It's by design very verbose and "English"-like, like instead of x=y*z it would go "MULTIPLY y BY z GIVING x", the idea was that it would read almost like natural language, so that non-tech staff could understand it.
Except that it's not the syntax that makes programming hard, it's the thought process, right?
Yes. COBOL can be excused because it was the first time anyone was going down that path. Everything that comes later, less so.
Yeah. And a lot of non-programmers became programmers thanks to Cobol.
I think we're seeing this effect with AI code copilots, as well. It can't replace a programmer, but it can elevate a potential programmer to proficient (in at least some tasks) faster than was possible before.
I know it theoretically means I earn less than I might have, but for my whole career there's been so much more to be done than there are of us to do it, anyway.
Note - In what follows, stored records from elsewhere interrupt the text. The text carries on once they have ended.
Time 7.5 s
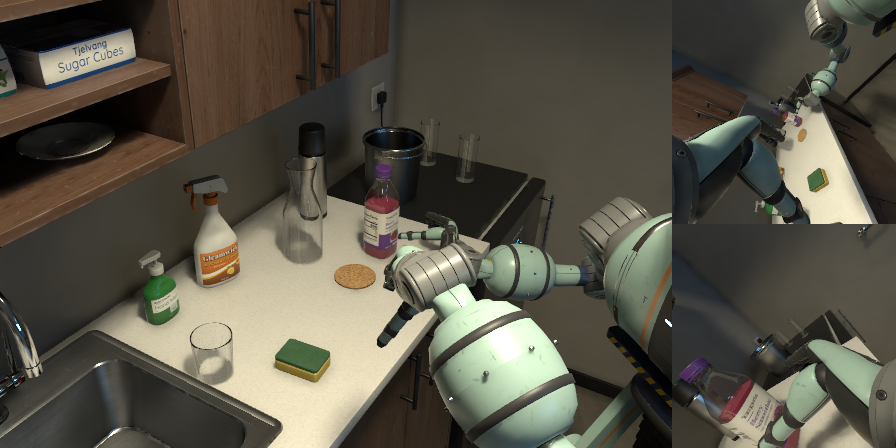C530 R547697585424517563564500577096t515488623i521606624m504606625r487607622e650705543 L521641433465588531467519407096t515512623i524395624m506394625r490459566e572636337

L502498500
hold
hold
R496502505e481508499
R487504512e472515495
Yeah. They really need to get off my lawn with this nonsense. We've seen this enough times to know that it'll be great, but still won't solve all our problems.
i mean syntax is part of it, but it can only help you so much. like no matter how you talk about mathematics, you have to somehow understand what multiplication is, but it certainly does help to write "5x3" rather than "5+5+5"
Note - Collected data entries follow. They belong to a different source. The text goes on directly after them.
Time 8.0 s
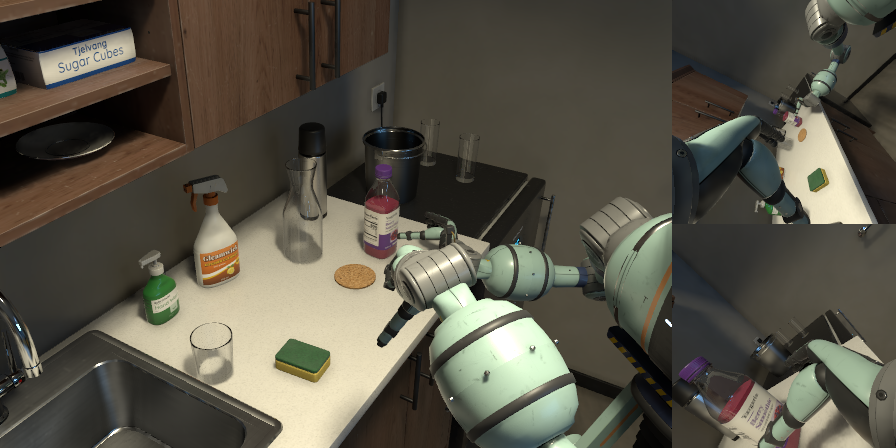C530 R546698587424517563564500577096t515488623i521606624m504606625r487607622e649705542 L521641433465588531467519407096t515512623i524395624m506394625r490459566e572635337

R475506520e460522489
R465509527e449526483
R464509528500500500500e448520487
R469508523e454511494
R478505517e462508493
But/and also also, just because you might know what a multiplication is you still might not know how to use that to make audio louder! (You might say "well just add to the loudness!" or if you actually know it's not that easy you might say "just multiply it by 2!", but the computer doesn't simply take "audio" it takes some form of bytes in an array encoding said audio, let's say PCM to make it easier, and you still need to know how to loop over that and multiply every value by 2 to double the physical volume.)
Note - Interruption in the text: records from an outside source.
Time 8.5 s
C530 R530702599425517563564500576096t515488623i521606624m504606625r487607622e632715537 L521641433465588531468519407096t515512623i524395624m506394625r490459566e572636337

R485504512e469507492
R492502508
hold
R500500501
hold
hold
oh but don't forget clipping and the fact that you now increased audio variance means the 10¢ tinny speakers at checkout cant power it, so now you have to work around perceptive loudness and normalize to speech frequencies and when you get to the shop to install new firmware you see a granny wearing glasses asking "what does the self checkout menu say?" and now you have a new problem.
Man alive, don't get the managers working with audio. "Doubling the stream" might work if you're using a signed audio format rather than an unsigned one, and the format is in the same endianness as the host computer uses. Neither of which are guaranteed when working with audio.
But of course, the ear perceives loudness in a logarithmic way (the decibel scale), so for it to be perceived as "twice as loud", it generally needs an exponential increase. Very high and low frequencies need more, since we're less sensitive to them and don't perceive increases so well.
Exactly!
And, of course, AI doesn't help with the thought process at all, but did made the syntax much simpler to deal with, once again.
So - once again - people who don't understand what you just pointed out, now believe we don't need programmers anymore. Just like the last several times that we "didn't need programmers anymore", for basically the same reason.
I understand that we rinse and repeat the same nonsense for networking, systems administrator, etc, every few years. Some people genuinely believe that the computers are someday going to magically start understanding themselves for us.